In regard to performance impact of nonclustered index compression or columnstore clustered index, as I understood from the comments there is a slight hit on the writes (any numbers available?) and increase of CPU usage (~ 2.5%).
What about reading the data? Is there any performance impact?
Great question, and I have a whole class dedicated to it! Click Training at the top of the page and check out my columnstore class.
Was this an exercise to learn internals? To what purpose? Did execution time improve? Space savings doesn’t seem significant.
50%-75% compression doesn’t seem significant? Interesting! Well, I’ll have to give up on trying to impress Brenda Grossnickle.
Compresion ratios are impressive. But overall there was a savings of 8 mb?
Read the “In summary” section again, slowly. Out loud perhaps. Sound the words out. You can do it – I believe in you.
Kinda.
it looks as there is an error in the script part about the “What About Columnstore?”

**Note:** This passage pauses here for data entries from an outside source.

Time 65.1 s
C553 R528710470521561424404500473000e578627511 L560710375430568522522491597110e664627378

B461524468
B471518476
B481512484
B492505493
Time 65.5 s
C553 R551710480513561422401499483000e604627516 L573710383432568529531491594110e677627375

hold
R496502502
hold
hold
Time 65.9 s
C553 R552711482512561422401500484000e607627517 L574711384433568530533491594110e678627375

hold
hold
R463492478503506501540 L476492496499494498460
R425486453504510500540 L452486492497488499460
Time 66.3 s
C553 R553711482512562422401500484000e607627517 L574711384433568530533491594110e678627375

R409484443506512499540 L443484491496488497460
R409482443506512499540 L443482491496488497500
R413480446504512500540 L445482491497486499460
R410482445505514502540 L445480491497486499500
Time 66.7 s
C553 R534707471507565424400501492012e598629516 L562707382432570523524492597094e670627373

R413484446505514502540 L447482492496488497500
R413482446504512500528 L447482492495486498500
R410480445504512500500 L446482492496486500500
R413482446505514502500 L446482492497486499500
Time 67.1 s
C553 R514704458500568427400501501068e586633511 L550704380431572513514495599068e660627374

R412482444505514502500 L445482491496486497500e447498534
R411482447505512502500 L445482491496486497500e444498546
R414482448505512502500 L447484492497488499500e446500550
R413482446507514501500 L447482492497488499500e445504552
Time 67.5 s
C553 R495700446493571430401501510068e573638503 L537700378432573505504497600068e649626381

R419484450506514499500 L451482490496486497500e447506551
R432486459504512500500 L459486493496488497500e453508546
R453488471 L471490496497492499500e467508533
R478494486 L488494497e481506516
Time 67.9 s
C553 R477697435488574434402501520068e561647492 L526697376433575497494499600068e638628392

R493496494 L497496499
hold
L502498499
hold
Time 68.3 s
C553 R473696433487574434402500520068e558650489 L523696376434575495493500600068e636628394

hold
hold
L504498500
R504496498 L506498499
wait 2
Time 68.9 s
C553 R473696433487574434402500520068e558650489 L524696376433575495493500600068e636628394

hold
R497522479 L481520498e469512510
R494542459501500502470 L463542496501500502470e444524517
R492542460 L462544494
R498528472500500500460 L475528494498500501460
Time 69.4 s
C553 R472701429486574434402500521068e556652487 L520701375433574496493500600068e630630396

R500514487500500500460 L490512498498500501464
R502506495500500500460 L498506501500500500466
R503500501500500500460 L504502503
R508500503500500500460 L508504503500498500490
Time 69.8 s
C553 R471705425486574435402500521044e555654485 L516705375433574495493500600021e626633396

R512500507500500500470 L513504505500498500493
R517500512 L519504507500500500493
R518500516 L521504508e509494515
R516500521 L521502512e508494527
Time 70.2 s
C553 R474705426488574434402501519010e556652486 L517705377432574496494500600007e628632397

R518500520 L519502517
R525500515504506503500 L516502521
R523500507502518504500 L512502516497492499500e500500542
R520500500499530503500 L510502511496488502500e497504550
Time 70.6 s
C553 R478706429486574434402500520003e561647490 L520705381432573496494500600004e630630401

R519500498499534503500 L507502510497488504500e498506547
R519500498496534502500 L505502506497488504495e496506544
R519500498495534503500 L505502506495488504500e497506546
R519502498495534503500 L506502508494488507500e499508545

when you create the Index you use these commands
Transact-SQL
CREATE INDEX NCCI_TimeItHappened ON dbo.AllDifferent(TimeItHappened);
CREATE INDEX NCCI_TimeItHappened ON dbo.AllTheSame(TimeItHappened);
And both index are 17.7MB, same as a normal index, and this script only create a normal nonclustered index.
The Script should have been:
CREATE COLUMNSTORE INDEX NCCI_TimeItHappened ON dbo.AllDifferent(TimeItHappened);
CREATE COLUMNSTORE INDEX NCCI_TimeItHappened ON dbo.AllTheSame(TimeItHappened);
And now the size are 2.8MB for AllDifferent, and 10.5MB for AllTheSame, better than the normal index.
Same size as clustered columnstore, later in the blog.
and of cause i write size wrong, should have been:
And now the size are 10.5MB for AllDifferent, and 2.8MB for AllTheSame.